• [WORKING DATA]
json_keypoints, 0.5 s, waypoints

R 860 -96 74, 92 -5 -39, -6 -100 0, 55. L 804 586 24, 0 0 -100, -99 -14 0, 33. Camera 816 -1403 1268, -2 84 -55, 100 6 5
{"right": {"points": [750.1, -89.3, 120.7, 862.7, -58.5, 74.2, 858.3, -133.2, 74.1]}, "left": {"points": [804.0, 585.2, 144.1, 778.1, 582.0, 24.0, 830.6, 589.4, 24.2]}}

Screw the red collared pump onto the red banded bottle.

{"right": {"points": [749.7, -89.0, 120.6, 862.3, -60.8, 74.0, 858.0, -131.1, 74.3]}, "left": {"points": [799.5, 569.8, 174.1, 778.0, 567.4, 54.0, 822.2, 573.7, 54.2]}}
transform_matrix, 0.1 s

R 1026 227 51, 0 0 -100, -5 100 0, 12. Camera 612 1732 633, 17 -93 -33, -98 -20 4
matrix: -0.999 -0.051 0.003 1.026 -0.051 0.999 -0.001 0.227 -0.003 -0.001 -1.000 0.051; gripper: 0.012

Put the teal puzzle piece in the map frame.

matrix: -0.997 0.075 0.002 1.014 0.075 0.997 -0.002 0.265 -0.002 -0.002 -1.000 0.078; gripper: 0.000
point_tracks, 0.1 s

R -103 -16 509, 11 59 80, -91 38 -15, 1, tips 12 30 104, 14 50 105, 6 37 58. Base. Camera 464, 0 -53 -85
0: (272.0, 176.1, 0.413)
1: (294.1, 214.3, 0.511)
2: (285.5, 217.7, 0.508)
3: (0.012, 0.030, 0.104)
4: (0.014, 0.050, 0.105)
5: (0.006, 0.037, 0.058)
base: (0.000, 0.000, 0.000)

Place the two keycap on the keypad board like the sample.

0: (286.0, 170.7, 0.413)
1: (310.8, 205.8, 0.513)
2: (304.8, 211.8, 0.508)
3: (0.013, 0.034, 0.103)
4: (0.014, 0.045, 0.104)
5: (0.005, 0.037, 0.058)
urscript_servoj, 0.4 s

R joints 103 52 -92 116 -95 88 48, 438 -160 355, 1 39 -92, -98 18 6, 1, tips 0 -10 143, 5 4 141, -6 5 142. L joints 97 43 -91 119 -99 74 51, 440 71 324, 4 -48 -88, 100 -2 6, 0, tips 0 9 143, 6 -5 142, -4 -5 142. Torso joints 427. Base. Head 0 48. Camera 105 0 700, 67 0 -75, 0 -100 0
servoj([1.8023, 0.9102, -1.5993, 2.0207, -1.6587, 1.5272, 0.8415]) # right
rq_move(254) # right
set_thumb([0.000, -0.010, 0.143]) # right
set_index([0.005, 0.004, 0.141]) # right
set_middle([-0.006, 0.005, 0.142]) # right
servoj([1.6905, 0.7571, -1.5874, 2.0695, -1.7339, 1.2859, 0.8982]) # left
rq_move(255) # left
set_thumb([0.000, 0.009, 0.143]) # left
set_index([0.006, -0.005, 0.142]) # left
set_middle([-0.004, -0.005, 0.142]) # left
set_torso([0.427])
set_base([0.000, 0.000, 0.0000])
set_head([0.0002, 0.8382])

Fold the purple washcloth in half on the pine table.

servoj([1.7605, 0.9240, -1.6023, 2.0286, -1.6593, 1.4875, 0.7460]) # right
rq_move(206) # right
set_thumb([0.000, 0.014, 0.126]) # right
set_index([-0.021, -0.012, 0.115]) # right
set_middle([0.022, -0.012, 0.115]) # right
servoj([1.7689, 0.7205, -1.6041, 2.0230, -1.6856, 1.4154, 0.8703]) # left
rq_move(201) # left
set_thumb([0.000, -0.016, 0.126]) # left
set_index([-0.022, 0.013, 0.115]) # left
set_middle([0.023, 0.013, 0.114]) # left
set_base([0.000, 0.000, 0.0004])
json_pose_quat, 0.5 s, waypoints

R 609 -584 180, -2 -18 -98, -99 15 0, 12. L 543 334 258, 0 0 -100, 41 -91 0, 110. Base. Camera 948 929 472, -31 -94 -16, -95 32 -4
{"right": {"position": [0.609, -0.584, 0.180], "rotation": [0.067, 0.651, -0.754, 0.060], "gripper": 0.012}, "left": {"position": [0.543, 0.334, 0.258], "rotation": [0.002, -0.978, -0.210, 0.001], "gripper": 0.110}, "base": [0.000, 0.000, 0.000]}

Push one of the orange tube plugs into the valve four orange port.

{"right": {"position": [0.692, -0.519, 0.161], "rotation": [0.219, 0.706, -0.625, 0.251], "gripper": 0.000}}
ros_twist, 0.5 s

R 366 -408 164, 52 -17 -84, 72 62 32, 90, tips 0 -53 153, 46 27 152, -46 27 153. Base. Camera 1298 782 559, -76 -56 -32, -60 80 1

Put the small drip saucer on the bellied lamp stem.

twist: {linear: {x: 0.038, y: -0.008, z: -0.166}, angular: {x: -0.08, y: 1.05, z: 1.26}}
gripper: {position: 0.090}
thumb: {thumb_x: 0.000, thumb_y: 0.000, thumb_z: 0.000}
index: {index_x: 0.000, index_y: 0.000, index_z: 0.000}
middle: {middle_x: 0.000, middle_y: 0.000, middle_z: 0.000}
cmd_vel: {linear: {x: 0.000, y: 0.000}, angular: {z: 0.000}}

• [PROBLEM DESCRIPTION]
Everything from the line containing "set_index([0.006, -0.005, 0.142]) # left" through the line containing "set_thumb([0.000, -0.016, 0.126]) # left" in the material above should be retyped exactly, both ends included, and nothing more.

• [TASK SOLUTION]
set_index([0.006, -0.005, 0.142]) # left
set_middle([-0.004, -0.005, 0.142]) # left
set_torso([0.427])
set_base([0.000, 0.000, 0.0000])
set_head([0.0002, 0.8382])

Fold the purple washcloth in half on the pine table.

servoj([1.7605, 0.9240, -1.6023, 2.0286, -1.6593, 1.4875, 0.7460]) # right
rq_move(206) # right
set_thumb([0.000, 0.014, 0.126]) # right
set_index([-0.021, -0.012, 0.115]) # right
set_middle([0.022, -0.012, 0.115]) # right
servoj([1.7689, 0.7205, -1.6041, 2.0230, -1.6856, 1.4154, 0.8703]) # left
rq_move(201) # left
set_thumb([0.000, -0.016, 0.126]) # left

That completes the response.